YMCA of the North Homes In on Holistic Health

Adapting to new community health needs requires agility and ingenuity. An $8 million donation from the George Family Foundation allows the YMCA of the North to do just that: innovate. 

Well, that and incorporate new digitally focused, whole-person health and wellbeing programs that aim to bridge the gap between conventional health care and holistic health practices. 

“Because of the pandemic, people are convening differently,” says Sally St. John, vice president of whole-person wellbeing at YMCA of the North. “So that was a call to action for us to be more agile.” 

Since 2018, the YMCA of the North—the second-largest YMCA system in the country—has tested the concept of expanding their gym-and-swim membership to incorporate a more holistic health approach, encapsulating all parts of human health: spirit, mind, body, environment, and community.

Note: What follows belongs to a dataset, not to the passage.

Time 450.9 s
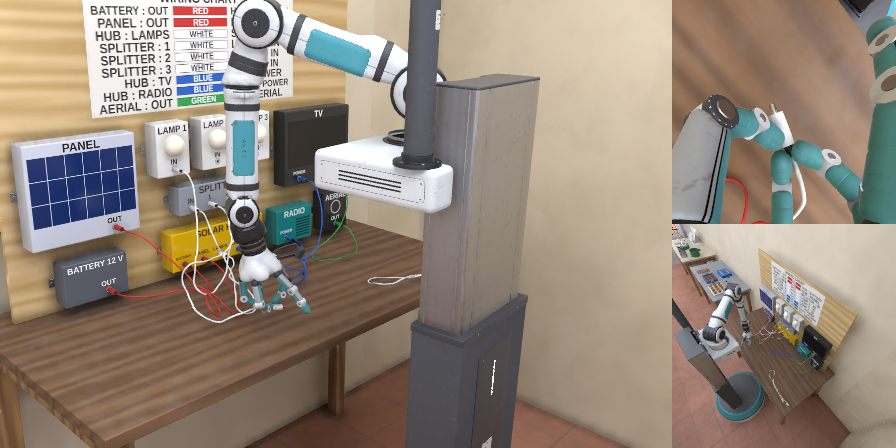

The $8 million donation fuels an initiative called George Wellbeing and is the lead contribution to the YMCA of the North’s $29 million fundraising campaign to achieve those goals. 

George Wellbeing incorporates five dimensions of health—connect, nourish, move, reflect, and restore—into a robust mix of in-person, digital, and hybrid experiences, including acupuncture, chiropractic, nutrition, gardening, health coaching, massage therapy, mental health therapy, mindfulness, and physical therapy. They launched virtual health coaching at the peak of the pandemic, which has now transformed into a hybrid wellbeing platform that offers health coaching on topics including immune resilience, mental and emotional wellbeing, mobility, and gut health. 

“We’re really saying: we want to be a partner with healthcare, to be able to view health care as an integrated model where we can really value the whole person. By valuing the person, you begin to create more diversity in healing.” –Sally St. John

Minnesotans with a chronic health condition spend eight times more on health care costs, according to the state. “We’re really saying: we want to be a partner with healthcare,” St. John says, “to be able to view health care as an integrated model where we can really value the whole person. By valuing the person, you begin to create more diversity in healing.” 

The program recently partnered with Fridley Public Schools, offering group yoga and acupuncture to teachers and staff. That’s not the only type of community work that the initiative aims to do. Equity-based community wellbeing is integral to the mission of the George Wellbeing program, A scholarship program, still in development, will soon encourage BIPOC individuals to become a credentialed health coach, addressing the lack of diversity in health practices across the country. 

“I’m most excited that we are aiming to create a space for people to find meeting in the human experience again. What I mean by that is that there’s so much work to do, but we really need the energy and we need the wellbeing to get it done.”